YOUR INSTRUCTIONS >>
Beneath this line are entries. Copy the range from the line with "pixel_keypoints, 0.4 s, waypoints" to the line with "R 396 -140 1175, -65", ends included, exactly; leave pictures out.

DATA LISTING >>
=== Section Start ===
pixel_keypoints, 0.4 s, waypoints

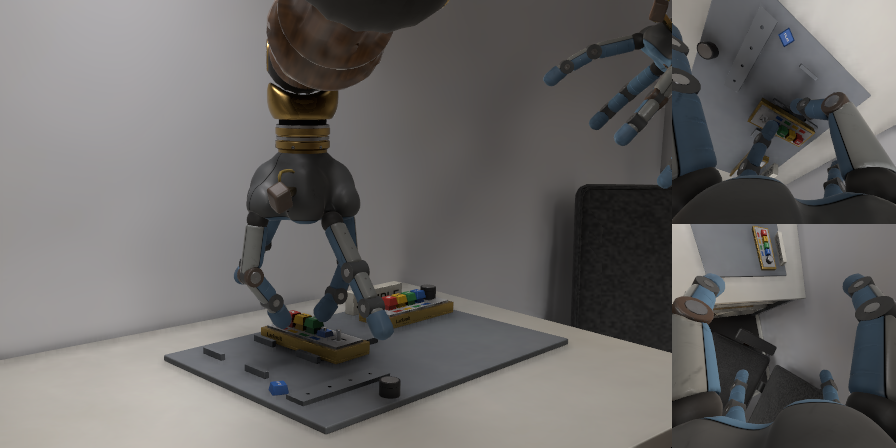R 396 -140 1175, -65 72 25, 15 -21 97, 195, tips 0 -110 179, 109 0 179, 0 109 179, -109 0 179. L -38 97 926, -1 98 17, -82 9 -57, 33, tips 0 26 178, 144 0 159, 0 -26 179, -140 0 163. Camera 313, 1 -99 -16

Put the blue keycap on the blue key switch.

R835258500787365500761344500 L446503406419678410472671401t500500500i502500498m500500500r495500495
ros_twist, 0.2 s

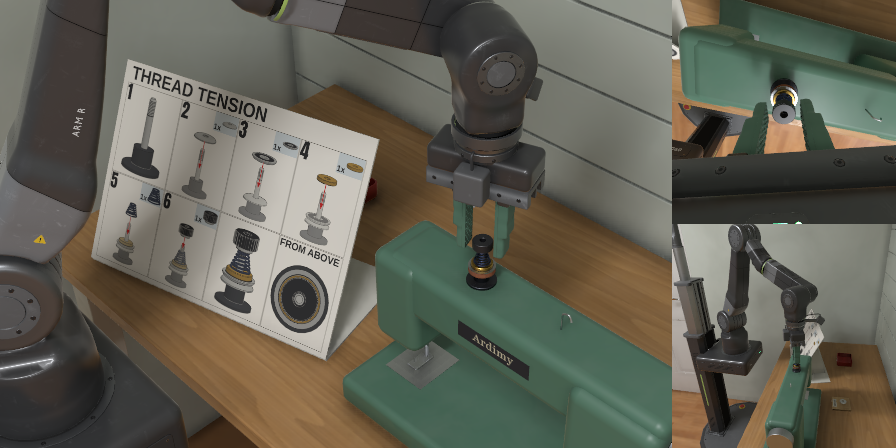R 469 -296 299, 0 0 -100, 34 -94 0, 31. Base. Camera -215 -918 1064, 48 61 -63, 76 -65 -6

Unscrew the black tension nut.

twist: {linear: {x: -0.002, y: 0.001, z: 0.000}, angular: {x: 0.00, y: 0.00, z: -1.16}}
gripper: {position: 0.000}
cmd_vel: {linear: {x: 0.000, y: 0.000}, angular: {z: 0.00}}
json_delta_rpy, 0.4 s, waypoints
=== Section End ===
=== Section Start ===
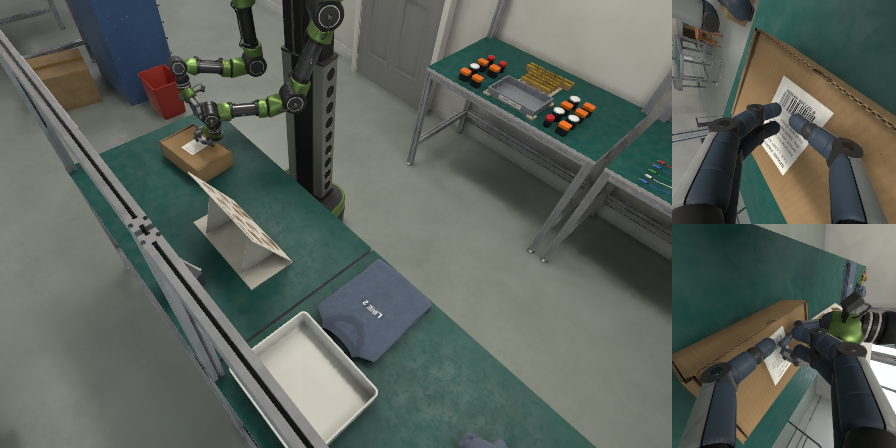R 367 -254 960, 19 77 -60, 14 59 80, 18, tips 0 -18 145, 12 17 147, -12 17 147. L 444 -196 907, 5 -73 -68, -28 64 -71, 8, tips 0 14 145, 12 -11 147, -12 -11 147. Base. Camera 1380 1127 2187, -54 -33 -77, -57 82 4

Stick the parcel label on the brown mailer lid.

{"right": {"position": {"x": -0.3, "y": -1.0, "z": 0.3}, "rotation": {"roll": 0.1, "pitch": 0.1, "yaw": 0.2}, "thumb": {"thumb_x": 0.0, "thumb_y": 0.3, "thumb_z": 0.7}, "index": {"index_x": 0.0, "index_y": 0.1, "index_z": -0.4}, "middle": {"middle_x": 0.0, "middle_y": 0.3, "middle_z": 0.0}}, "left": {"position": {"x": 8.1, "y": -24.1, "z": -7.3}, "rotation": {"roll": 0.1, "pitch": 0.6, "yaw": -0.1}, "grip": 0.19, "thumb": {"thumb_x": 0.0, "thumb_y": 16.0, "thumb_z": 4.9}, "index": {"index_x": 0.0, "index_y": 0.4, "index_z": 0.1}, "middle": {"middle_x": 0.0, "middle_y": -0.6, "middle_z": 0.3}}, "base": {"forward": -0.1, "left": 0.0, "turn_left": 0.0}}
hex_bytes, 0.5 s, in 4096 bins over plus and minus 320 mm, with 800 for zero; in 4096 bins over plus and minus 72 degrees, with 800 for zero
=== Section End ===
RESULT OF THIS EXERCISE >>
pixel_keypoints, 0.4 s, waypoints

R 396 -140 1175, -65 72 25, 15 -21 97, 195, tips 0 -110 179, 109 0 179, 0 109 179, -109 0 179. L -38 97 926, -1 98 17, -82 9 -57, 33, tips 0 26 178, 144 0 159, 0 -26 179, -140 0 163. Camera 313, 1 -99 -16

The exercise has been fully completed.